だがまだ終わってはいない。この場には居ないが中に潜んでいる主犯格とそのオマケが残っている。
そしてこの洋館の何処かに囚われているであろうハルノを見つけ出す事も残っているのだ。
気を抜くにはまだ早すぎると言えるだろう。
「ハヅキ、セツラ、クロカの三人は洋館に行ってハルノを見つけ出せ。アル、カヨコ、ムツキ、ハルカは外で待機。奴らのお仲間がこっちに来るようだったら問答無用で撃て」
「タキトゥスさんはどうするのかしら」
「洋館に行って、あの猫野郎と他の連中を締め上げてくる」
「…一人でやるつもり?」
アルの問いにアーサーは静かに頷く。
ヘイローも持っていないと言うのに一人で相手取るのは自殺行為でしかない。
せめて誰か付けるべきだ。そう進言しようとしたが、アルの口からそれが出る前にアーサーは歩き出してしまった。
静かに吹いた風が雲を動かし、隠された満月の灯りが洋館へ向かうアーサーを照らす。
一歩踏みしめる度に響く拍車の音。羽織ったコートを風に靡かせながら突き進むその背はどう言葉にしたものか。
かっこいい大人の背?それとも憧れ止まないハードボイルドでアウトローの風格を現した背中?
分からない。正しい様で、けど間違っている様で……今の彼を表す言葉は出てこないままだった。

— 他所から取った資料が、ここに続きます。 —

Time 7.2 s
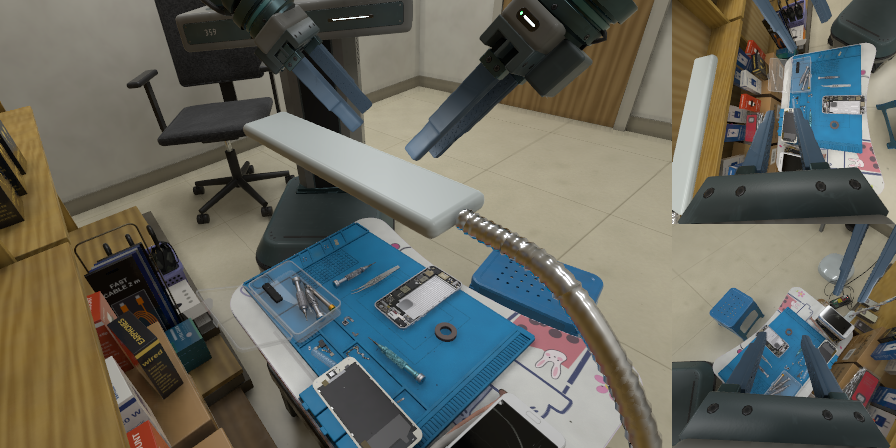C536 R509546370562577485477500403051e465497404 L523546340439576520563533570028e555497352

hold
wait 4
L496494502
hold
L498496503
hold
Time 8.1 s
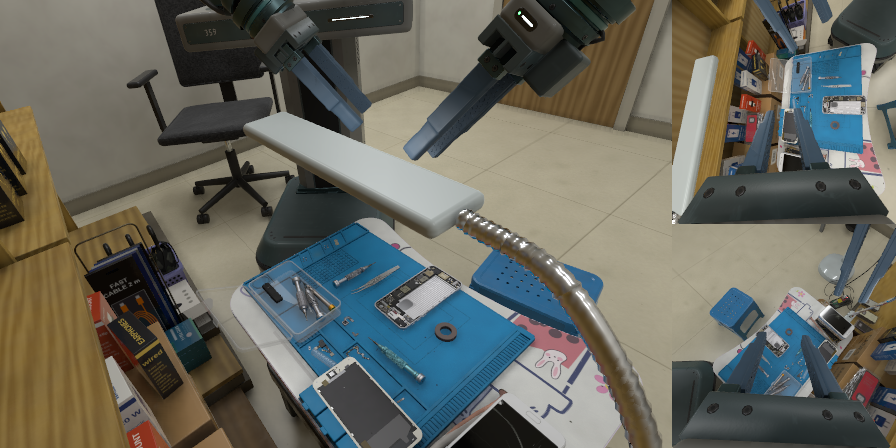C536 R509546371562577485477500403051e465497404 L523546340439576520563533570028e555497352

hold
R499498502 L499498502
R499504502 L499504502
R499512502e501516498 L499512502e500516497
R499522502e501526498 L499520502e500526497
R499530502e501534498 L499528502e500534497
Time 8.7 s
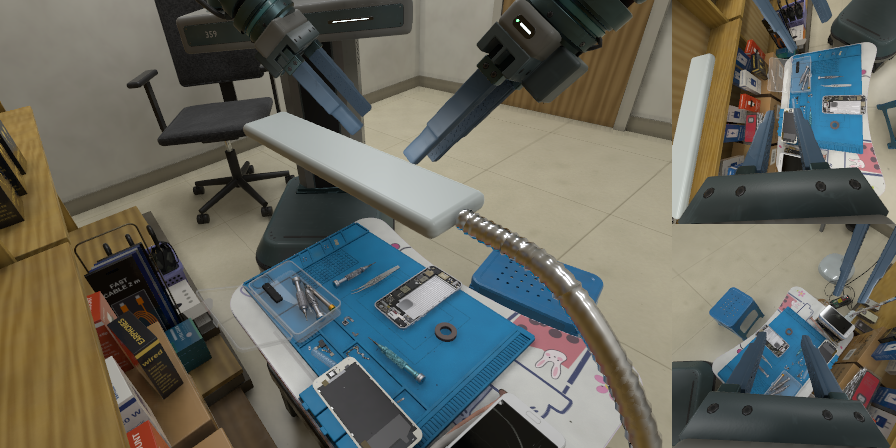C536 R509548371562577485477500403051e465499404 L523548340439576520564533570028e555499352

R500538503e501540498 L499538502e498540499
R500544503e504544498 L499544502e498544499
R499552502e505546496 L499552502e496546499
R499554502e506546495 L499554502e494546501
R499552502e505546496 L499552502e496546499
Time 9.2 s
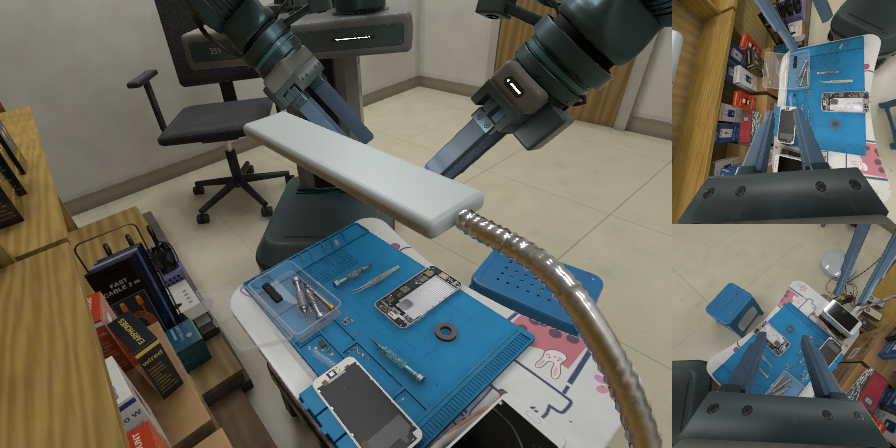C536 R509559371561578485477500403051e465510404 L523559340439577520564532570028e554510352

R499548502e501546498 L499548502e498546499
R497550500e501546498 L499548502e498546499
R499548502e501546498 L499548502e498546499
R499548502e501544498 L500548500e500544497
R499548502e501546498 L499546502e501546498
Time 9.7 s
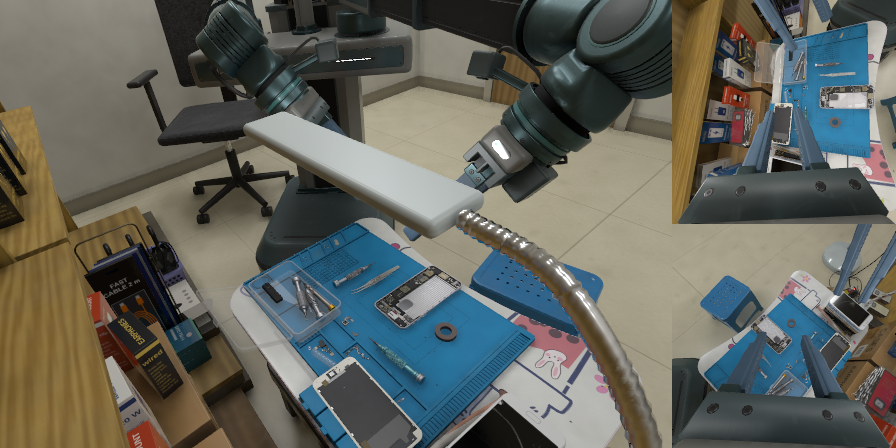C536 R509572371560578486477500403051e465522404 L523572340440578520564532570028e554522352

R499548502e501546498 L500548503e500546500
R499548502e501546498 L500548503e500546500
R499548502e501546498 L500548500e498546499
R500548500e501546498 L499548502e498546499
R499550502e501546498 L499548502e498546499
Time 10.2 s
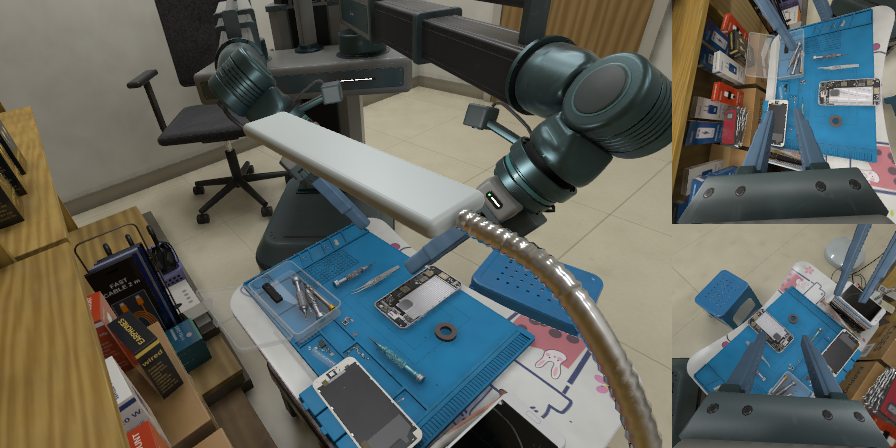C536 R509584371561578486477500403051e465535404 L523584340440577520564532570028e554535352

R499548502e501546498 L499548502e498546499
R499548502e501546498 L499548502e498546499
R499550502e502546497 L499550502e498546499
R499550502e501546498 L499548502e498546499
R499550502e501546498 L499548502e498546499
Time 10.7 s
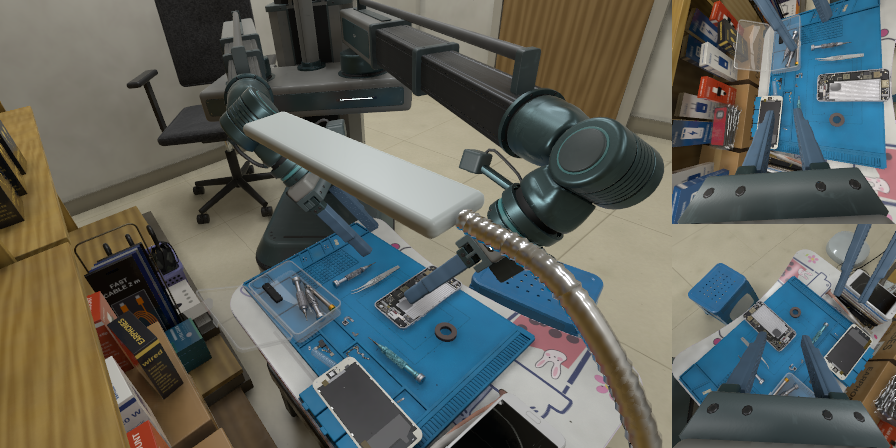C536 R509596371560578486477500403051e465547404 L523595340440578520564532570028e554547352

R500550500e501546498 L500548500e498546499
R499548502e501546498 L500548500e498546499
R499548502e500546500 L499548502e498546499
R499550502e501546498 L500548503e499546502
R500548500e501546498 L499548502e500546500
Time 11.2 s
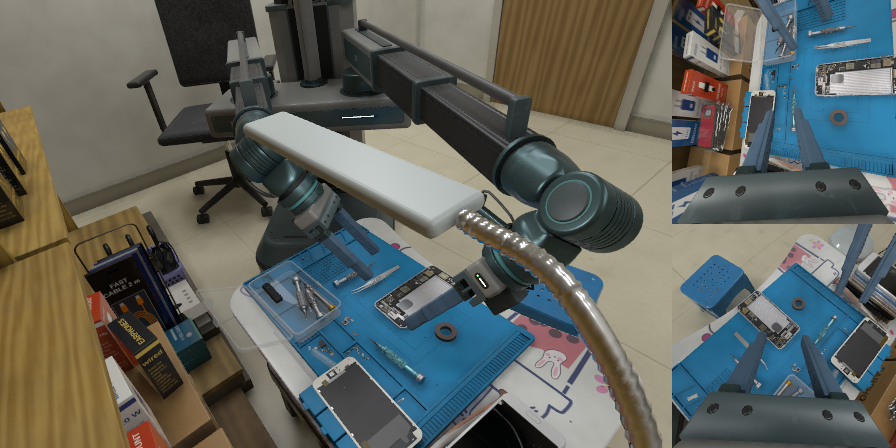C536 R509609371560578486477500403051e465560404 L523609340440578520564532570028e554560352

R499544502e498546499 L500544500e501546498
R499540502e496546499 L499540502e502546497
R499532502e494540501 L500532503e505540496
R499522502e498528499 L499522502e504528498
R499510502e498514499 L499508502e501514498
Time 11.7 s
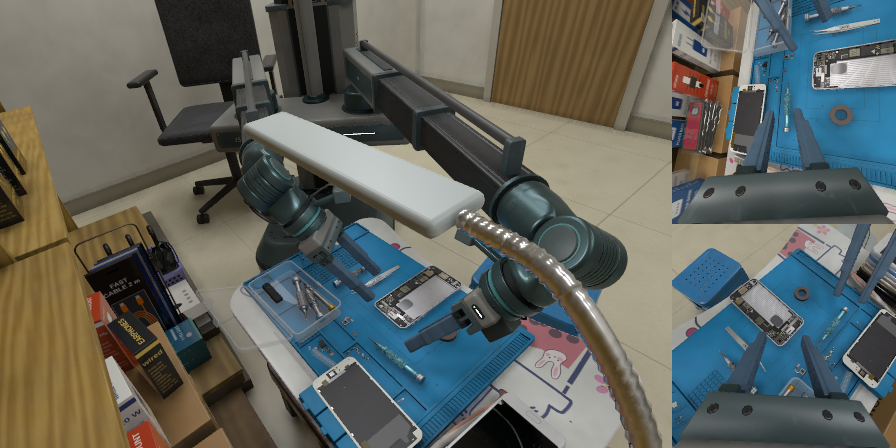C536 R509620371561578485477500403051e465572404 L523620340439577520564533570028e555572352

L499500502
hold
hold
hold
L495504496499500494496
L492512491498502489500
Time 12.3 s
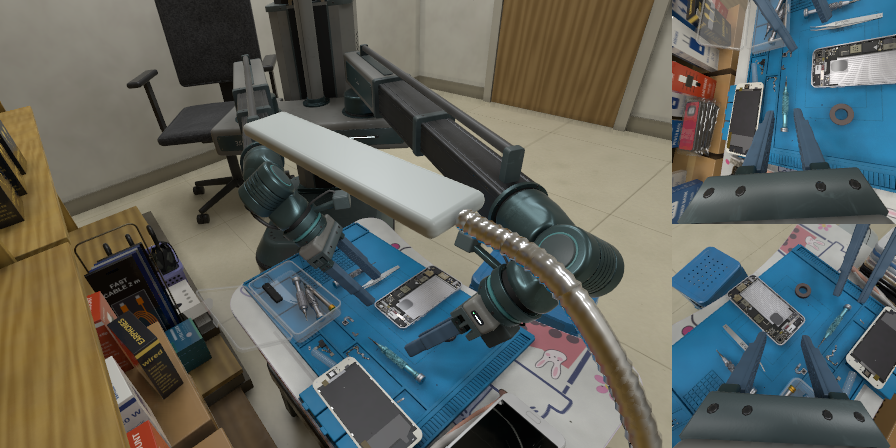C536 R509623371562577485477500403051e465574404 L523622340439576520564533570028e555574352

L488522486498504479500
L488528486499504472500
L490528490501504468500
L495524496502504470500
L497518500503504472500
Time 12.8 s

ただアルには、その背が今にも消えてしまいそうな雰囲気を漂わせているのを感じ取れて仕方なかった。
「さて…ここからが正念場だな」
「ですね」
そんな視線を受けているとは知る筈も無く、アーサーとハヅキ達は洋館の中へと繋がる入り口にまで来ていた。
廃れた洋館だけあって、中からの灯りはなく、異様な不気味さを醸し出している。
シェイディベルのあの洋館も中々なものだったがな、とあの時の事を思い出すアーサー。
「行きましょう」
先導する様にクロカが洋館のドアに手を掛けた時、アーサーはクロカに待ったをかけた。
突然の待ったに三人の視線がアーサーに向けられる。
どうしたのだろうかと首を傾げていると、彼は静かに口を開いた。
「もし俺の身に何かあったら……構うことなくお前たちはハルノと一緒に逃げろ」
自身に身に何かあったら。
まるで、その台詞は暗に"自分が死ぬ"というものを仄めかしている様でもあった。
突然の台詞にクロカ達は思わず困惑してしまう。
「た、タキトゥスさん…?一体、何を言って…」
クロカたちにとって、大事な友人を助ける為の戦いだ。
しかしその発端となったのは、ろくでもない大人たちが原因なのだ。
幾ら銃が扱えたとしても、降りかかる火の粉を子供がこれ以上振り払う必要なんてない。
ここから先、降りかかるであろう火の粉を振り払う役目は自分一人で良い。
これは生前から続くせめての贖罪である一方で──
「良いな…─」
これは大人としての役目、何より責任でもあるのだから。
「お前たちは振り返るなよ」
念を押す様に、敢えて相手に喋らす間を与えないように伝えるとクロカに代わってアーサーは洋館のドアを思い切り蹴破った。
脆くなった扉は破砕音と共にいとも容易く飛んでいき、外から月明かりが差し込む中、それを背にしてアーサーは洋館へと踏み出す。
同時にクロカ、ハヅキ、セツラは何処か後ろ髪を引かれそうな感覚を覚えながらも囚われているハルノを助ける為に洋館内へと消えていき、アーサーは手に持った銀のキャトルマンリボルバーを上に向かって発砲して、隠れているであろう相手に、そして主犯格である小太りの猫の獣人に向かって大きく叫んだ。
「今から行くぞ、クソ野郎ども!覚悟は出来ているんだろうなぁッ!」
前回の話と比べるとやや長めでございます。
今回は何処かきな臭いのを残しながらですが、カイナ農場学園の三人の戦いと洋館内突撃シーンを書かせていただきました。
次回は…さてどうしたものかねぇ。まぁそこはゆっくりと考えましょうかね。